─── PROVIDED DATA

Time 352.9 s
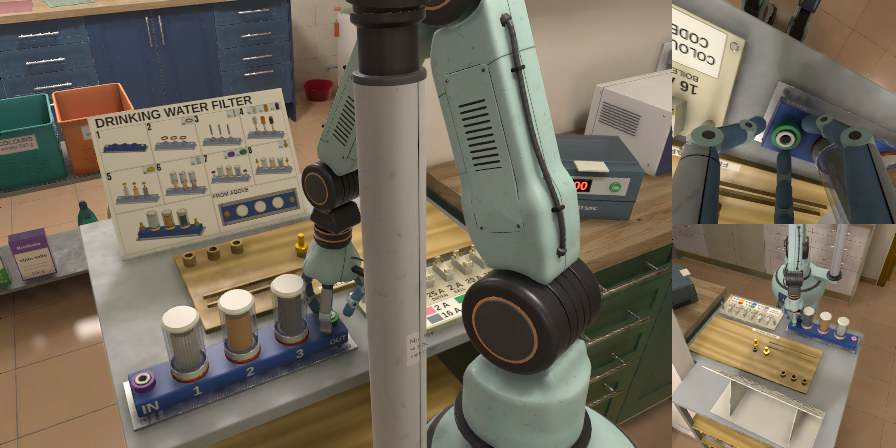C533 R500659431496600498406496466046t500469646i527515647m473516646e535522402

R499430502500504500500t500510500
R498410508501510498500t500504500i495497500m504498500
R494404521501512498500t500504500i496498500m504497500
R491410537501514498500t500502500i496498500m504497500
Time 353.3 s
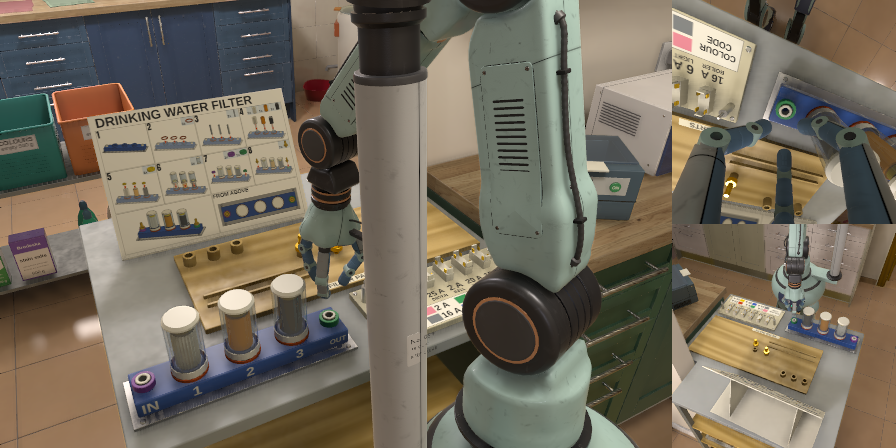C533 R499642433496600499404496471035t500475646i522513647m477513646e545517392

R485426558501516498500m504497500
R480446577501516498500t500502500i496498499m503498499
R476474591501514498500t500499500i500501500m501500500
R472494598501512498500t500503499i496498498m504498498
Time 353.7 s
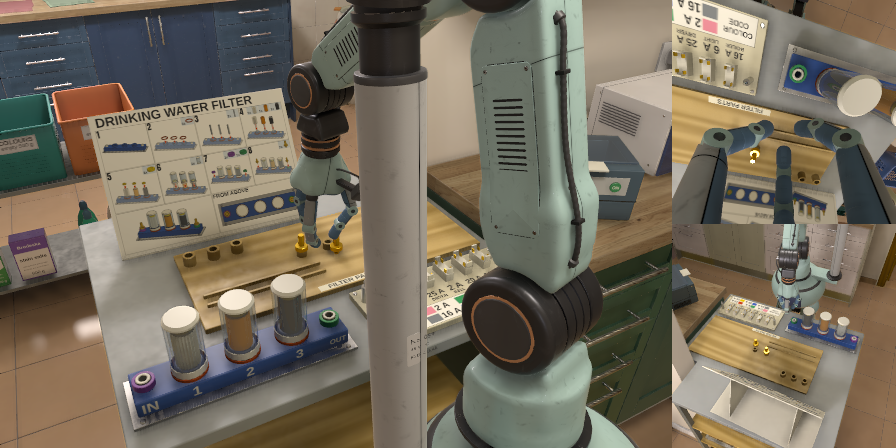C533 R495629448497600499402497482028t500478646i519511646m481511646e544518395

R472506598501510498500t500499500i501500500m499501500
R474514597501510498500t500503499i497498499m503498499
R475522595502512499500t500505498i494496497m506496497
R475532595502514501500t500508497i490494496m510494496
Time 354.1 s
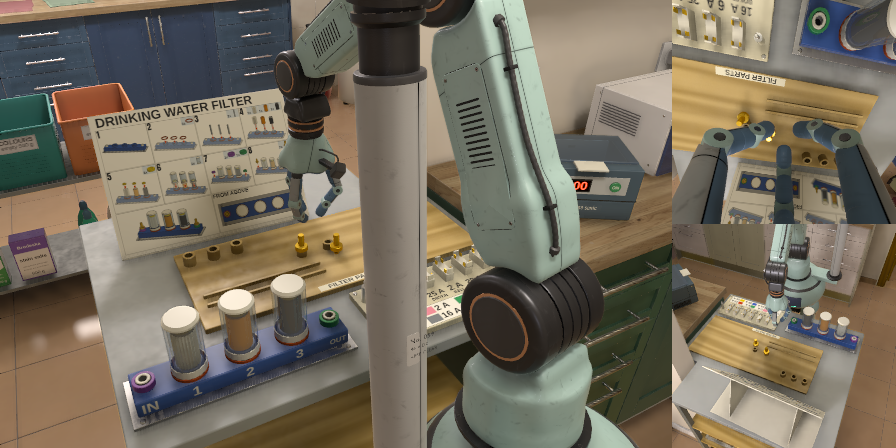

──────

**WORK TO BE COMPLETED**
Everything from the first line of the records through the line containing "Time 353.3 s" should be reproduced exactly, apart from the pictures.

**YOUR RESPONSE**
Time 352.9 s
C533 R500659431496600498406496466046t500469646i527515647m473516646e535522402

R499430502500504500500t500510500
R498410508501510498500t500504500i495497500m504498500
R494404521501512498500t500504500i496498500m504497500
R491410537501514498500t500502500i496498500m504497500
Time 353.3 s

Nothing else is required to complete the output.